On Sunday, the Americans flashed the talent that had many dreaming bigger.
Weibrecht and Miller both made the podium, and that was a bit of redemption for Miller.
He finished tied for third with a time of 1:18.67, and that came after a disappointing showing off the podium in the downhill event.
Miller, as Joe Fleming of USA Today points out, became the oldest skier in Olympics history to medal:
After the run, an emotional Miller had this quote passed along by The Guardians' Owen Gibson:
Losing my brother this last year was really hard for myself, my family, our whole community. It was just a lot of emotion. To have things go well today, as well as they did … everything felt pretty raw and pretty connected. It was a lot for me.
As Gibson reports, Miller's younger brother Chelone died last year of an apparent seizure. So earning a medal had to be an emotional and uplifting moment.
Meanwhile, the Dutch continued to dominate speedskating.
The women not only swept the podium for the 1,500, but they also had the top four finishers.
Jorien ter Mors was the star of the show, as she captured gold by setting an Olympic record that was set by Germany's Anni Friesinger at the 2002 Salt Lake City Games.

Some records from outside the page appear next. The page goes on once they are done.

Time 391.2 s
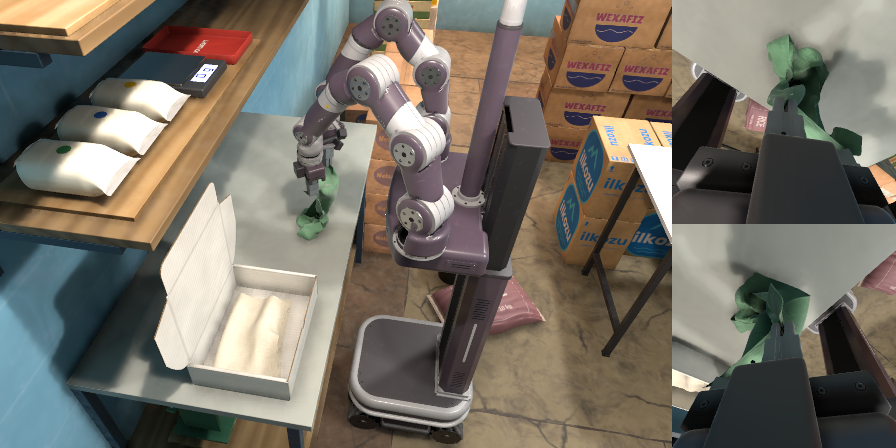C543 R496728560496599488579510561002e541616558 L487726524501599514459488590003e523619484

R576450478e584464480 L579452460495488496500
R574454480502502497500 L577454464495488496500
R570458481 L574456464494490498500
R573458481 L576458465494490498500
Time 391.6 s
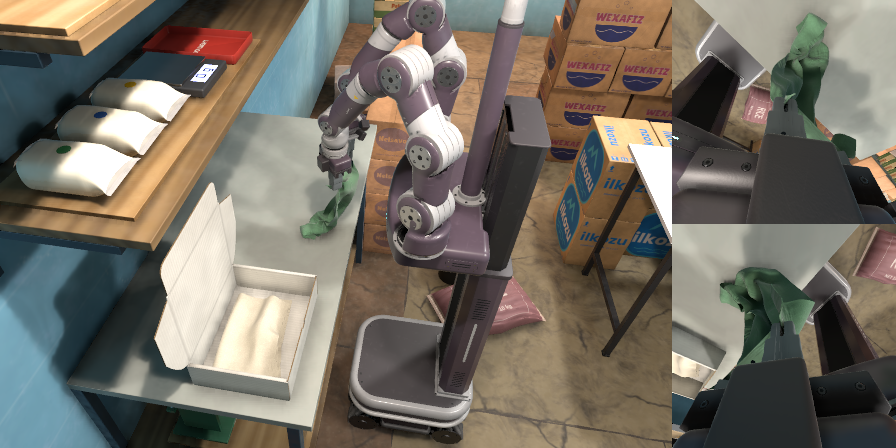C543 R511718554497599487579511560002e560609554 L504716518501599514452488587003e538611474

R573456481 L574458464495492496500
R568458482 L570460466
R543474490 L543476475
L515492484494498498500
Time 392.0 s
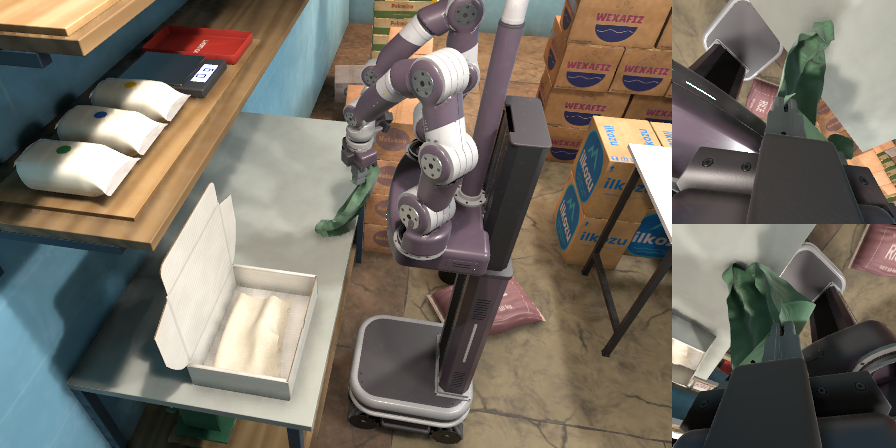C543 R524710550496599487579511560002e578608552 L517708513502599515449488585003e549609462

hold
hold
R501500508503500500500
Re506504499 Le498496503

As soon as ter Mors set the record, four-time Olympic medalist Kristina Groves knew here time was going to be tough to beat:
Oh my goodness! @jorientermors puts down the race of the day so far - with ease! This will be very tough to beat folks, even for Wust!— Kristina Groves (@kngrover) February 16, 2014
This was also another disappointing outing for the American speedskaters. That team was supposed to be one of the strengths of Team America in Sochi, and that has been far from the case.
Heather Richardson was the top American finisher in the 1,500 despite this not being her strongest event. She finished in seventh place. Teammate Brittany Bowe finished 14th.
Bowe, as reported by Michael C. Lewis of The Salt Lake Tribune, had this to say on the disappointing showing by the Americans:
The team has done a great job sticking together. There could be a million different factors into the performance. Obviously, it’s unfortunate. No one wants to be in the position that we’re in, but we’re here and we’re doing what we can with it. And that is going out there and trying 100 percent every time we get on the ice.
There is just one more chance for the American speedskaters to turn things around in individual results. Only the 5,000-meter event remains, and that is not considered one of the Americans' strengths. With Day 9 complete, opportunities for a turnaround are quickly passing.
There will be the team competitions to follow, but with the lackluster showings by the speedskaters so far, the Americans will have to improve to medal in any of those events. The pressure is only growing stronger by the day with each disappointing finish. Meanwhile, the competition continues to impress. Things will not get any easier the rest of the way.
Meanwhile, the Dutch would appear to be strong favorites in all the team events. They've had a successful showing thus far and promise to compete for additional hardware.